Purpose: To evaluate whether high-resolution optical coherence tomography (HR-OCT) can aid in differentiation of inflammatory versus noninflammatory causes of peripheral corneal thinning. Methods: Retrospective chart review of 10 patients with peripheral corneal thinning and their respective slit-lamp photographs and HR-OCT images. Results: Ten patients were identified who had peripheral corneal thinning and HR-OCT images. Five had a clinical history consistent with Terrien marginal degeneration (TMD), whereas 5 had thinning believed to be inflammatory in origin. In the eyes with presumed TMD, patients denied pain or inflammation. HR-OCT images demonstrated stromal thinning in the presence of an intact epithelium. The stroma underneath the epithelium in the area of thinning had a similar reflectivity pattern as the nonaffected cornea.

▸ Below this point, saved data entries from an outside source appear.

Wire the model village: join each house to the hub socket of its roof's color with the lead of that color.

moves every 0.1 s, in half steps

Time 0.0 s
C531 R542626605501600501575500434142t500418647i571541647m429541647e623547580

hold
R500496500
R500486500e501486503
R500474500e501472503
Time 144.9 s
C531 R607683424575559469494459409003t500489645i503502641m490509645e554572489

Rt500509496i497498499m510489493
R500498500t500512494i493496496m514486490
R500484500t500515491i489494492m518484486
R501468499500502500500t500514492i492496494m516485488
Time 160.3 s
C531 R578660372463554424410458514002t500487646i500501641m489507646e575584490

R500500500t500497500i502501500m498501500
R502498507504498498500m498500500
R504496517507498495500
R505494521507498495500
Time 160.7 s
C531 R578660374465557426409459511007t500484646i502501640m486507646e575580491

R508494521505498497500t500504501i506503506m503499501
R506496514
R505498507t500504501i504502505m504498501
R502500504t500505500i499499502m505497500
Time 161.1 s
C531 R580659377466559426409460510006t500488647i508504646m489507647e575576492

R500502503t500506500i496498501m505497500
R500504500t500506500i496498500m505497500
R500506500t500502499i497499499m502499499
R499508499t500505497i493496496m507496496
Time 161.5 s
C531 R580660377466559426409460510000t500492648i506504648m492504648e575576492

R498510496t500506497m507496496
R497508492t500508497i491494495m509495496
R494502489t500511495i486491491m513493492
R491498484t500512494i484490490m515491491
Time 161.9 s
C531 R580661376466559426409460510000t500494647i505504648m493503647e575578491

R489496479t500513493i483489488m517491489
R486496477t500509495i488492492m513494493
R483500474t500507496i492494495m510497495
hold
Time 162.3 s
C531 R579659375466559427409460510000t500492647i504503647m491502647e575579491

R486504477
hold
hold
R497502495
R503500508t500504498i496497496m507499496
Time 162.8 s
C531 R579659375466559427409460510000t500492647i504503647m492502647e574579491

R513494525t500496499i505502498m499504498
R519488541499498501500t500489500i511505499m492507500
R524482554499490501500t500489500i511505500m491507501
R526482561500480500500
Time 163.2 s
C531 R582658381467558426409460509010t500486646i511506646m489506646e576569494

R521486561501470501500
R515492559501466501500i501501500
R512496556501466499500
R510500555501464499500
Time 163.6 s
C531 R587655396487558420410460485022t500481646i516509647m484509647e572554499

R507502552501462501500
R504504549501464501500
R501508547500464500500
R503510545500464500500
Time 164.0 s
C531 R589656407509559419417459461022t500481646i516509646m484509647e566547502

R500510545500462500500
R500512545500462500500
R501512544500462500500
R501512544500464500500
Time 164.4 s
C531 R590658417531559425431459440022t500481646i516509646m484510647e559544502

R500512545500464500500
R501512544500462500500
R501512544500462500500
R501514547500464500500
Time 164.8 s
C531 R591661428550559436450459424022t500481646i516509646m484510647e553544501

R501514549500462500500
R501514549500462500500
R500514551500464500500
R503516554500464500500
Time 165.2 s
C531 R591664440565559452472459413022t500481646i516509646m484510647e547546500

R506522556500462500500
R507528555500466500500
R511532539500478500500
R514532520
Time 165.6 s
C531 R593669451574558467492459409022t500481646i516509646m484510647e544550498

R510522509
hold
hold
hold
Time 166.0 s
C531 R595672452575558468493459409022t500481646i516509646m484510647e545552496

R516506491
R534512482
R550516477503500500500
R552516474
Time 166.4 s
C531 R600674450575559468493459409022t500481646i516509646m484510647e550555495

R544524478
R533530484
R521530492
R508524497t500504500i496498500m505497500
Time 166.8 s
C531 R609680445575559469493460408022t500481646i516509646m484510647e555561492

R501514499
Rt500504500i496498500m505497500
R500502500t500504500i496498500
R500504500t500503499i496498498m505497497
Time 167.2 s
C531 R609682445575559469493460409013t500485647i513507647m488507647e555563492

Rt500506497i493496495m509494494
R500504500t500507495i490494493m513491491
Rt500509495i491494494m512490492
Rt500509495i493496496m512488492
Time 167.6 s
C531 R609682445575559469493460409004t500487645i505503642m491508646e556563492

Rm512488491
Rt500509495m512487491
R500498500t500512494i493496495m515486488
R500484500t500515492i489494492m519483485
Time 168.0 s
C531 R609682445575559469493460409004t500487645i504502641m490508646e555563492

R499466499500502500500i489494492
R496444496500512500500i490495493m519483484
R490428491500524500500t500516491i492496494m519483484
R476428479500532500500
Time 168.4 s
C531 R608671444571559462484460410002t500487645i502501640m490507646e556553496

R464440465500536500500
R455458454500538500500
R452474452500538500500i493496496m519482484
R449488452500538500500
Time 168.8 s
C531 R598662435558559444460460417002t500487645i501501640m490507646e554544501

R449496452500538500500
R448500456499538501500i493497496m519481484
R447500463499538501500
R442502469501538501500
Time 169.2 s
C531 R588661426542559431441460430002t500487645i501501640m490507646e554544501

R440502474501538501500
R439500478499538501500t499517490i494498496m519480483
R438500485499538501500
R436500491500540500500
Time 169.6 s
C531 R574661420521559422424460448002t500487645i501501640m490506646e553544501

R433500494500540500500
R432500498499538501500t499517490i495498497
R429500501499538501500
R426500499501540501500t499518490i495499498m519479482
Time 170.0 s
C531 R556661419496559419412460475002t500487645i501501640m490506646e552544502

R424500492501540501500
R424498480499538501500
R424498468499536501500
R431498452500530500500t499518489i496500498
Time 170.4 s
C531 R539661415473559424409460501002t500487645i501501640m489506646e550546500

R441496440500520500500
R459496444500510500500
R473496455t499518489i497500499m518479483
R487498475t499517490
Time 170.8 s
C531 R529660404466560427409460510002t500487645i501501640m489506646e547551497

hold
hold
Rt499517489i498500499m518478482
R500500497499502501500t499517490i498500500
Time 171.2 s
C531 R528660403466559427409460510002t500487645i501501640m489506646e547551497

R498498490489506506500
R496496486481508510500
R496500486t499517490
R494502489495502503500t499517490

There was epithelial marsupialization evident in 2 of the 5 images. In the 4 patients with a clinical history of inflammation (bulbar hyperemia and pain), and in the 1 patient with active inflammation at the time of HR-OCT imaging, HR-OCT also demonstrated thinning with an intact epithelium. In contrast to the TMD group, in the group with signs of inflammation, a dense hyperreflective band was noted in the stroma directly below the epithelium in the area of thinning, suggestive of scarring and/or cellular infiltration. Conclusions: In patients with a clinical history of inflammation and corneal thinning, HR-OCT revealed a hyperreflective band directly under the epithelium in the area of thinning, which was not seen in patients with presumed noninflammatory melts and thinning.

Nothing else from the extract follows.